We crossed the Strand and took a narrow lane as a shortcut in the direction of Drury Lane, where the fictional David Copperfield had ordered beef in a restaurant and where a very real Wilkie Collins hoped to have a successful staging of Armadale before too much more time passed.
“To what purpose, sir?” repeated the inspector when we were alone in the lane. “To what purpose would Mr Dickens lie to you about the existence of Drood?”
I smiled and swung my own walking stick. “Let me tell you a little story from Dickens’s reading tour, Inspector. I heard it last week from George Dolby.”
“As you wish, sir.”
“The travel part of the tour ended in Portsmouth at the end of May,” I said. “Dickens had a little time that was his own so he led Wills and Dolby on one of his walking expeditions and they found themselves in Landport Terrace. ‘By Jove!’ exclaimed Dickens. ‘Here is the place where I was born!
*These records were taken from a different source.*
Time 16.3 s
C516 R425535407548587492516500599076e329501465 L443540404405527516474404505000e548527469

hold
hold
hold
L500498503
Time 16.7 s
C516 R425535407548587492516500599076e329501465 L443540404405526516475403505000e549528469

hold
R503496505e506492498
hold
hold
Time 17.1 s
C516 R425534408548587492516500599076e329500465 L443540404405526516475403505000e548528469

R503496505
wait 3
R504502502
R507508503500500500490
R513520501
One of these houses must be the one.’ And so he led Wills and Dolby from house to house, explaining that one must be it because it ‘looked so like my father.’ Then, no, another must be the correct one ‘because it looked like the birthplace of a man who had deserted it.’ But no again, a third must be it because it was ‘most definitely like the cradle of a puny, weak youngster…’ and so on through the row of homes.
“Then, Inspector, in an open square in the town, all lined with redbrick houses dotted by white window frames, Dickens decided to imitate the clowning of Grimaldi.”
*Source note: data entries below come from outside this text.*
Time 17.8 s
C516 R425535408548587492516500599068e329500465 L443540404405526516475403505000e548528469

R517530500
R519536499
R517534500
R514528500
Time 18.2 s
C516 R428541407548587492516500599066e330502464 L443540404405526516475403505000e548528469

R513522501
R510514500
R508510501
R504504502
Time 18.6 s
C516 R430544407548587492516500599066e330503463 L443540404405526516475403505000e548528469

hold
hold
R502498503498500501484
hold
“Grimaldi?” said Inspector Field.
“A pantomimist whom Dickens adored,” I said. “So, with Wills and Dolby watching, the famous writer Charles Dickens mounted the steps to one of these houses, gave three raps to the brass-plated green door, and lay down on the top step. A moment later when a stout woman opened the door, Dickens leapt up and took off running, with Dolby and Wills beating a hasty retreat behind him. Dickens would point behind them at an imaginary policeman pursuing and all three distinguished gentlemen would pick up their pace. When the wind blew off Dickens’s hat and scuttled it ahead of them, the pursuit became real enough as all three chased the hat in comic pantomime.”
Inspector Field stoppped. I stopped. After a moment, he said, “Your point, Mr Collins?”
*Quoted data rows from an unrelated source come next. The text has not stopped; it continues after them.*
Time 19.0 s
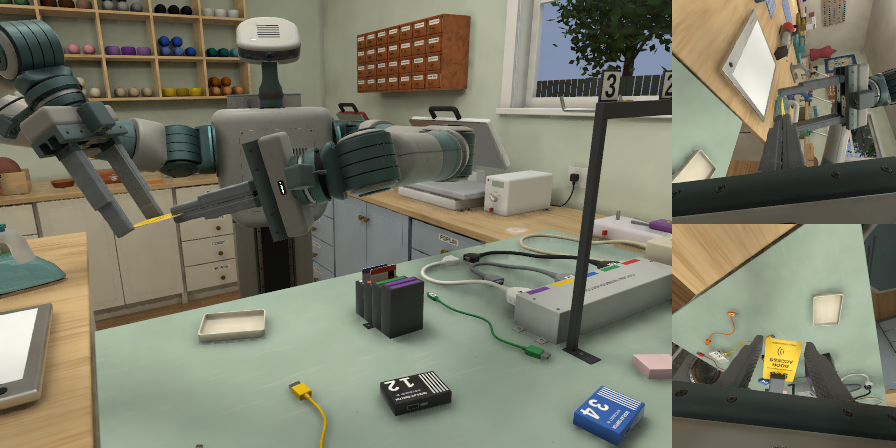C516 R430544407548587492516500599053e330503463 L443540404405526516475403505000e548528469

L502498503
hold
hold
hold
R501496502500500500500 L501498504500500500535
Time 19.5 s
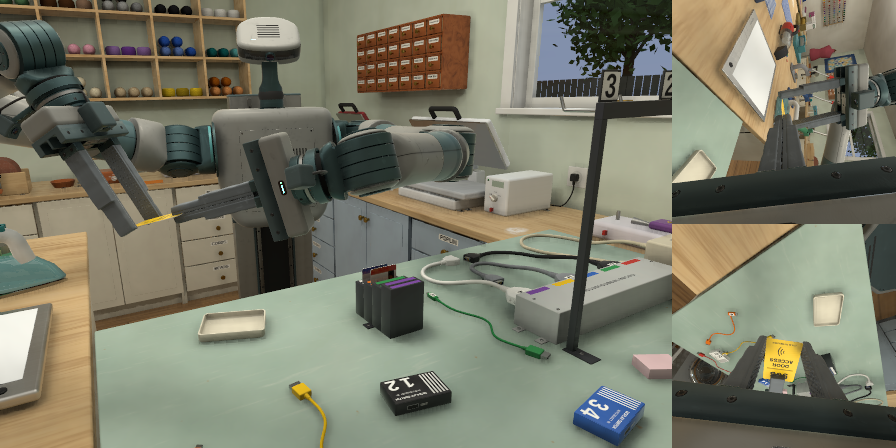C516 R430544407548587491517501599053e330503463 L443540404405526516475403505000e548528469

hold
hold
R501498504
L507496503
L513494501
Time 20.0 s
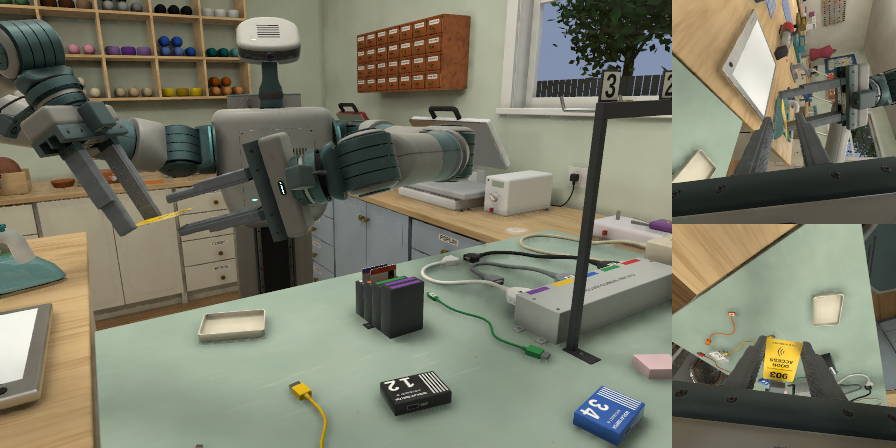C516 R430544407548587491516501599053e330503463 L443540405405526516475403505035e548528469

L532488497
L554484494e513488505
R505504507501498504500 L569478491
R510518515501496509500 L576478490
“My point, Inspector, is that Charles Dickens, although chronologically fifty-four years of age, is a child. A mischievous child. He manufactures and plays the games he enjoys and—through his fame and force of personality—bullies those around him to play the game as well. We are now involved, you and I, in Charles Dickens’s Game of Drood.”
Field stood there, scratching the side of his nose while seemingly lost in thought. He suddenly looked very old to me. And not at all well. Finally he said, “Where were you on nine June, Mr Collins?”
I blinked at this. Then I smiled and said, “Didn’t your agents inform you, Inspector?”
“Yes, sir. In truth, they did. You went to your publisher’s offices in the late morning. Your new book was released that day. Then you went to several bookshops from Pall Mall along the Strand to Fleet Street, where you signed several copies of the volumes for certain friends and admirers. That evening you dined… there …”
Field was pointing his cane at the Albion, opposite Drury Lane Theatre.
“… with several artists, including one older gentleman who was a friend of your father’s,” continued the inspector. “You returned home a little after midnight.”
He had managed to wipe the smile off my face and it irked me that he had. “The point of this intrusive and unwarranted recitation, Inspector?” I asked coldly.
“The point is that both you and I know where you were on the ninth of June, Mr Collins. But neither of us knows where Mr Dickens was on that important anniversary.”
“Important anniversary?” I said and then remembered. It was the first anniversary of Dickens’s near thing in the railway accident at Staplehurst. How could I have forgotten?
“Mr Dickens was at Gad’s Hill Place that day,” said Inspector Field without looking at any notes, “but took the four thirty-six PM express to London. Once here he began one of his long walks, this one in the general vicinity of Bluegate Fields.”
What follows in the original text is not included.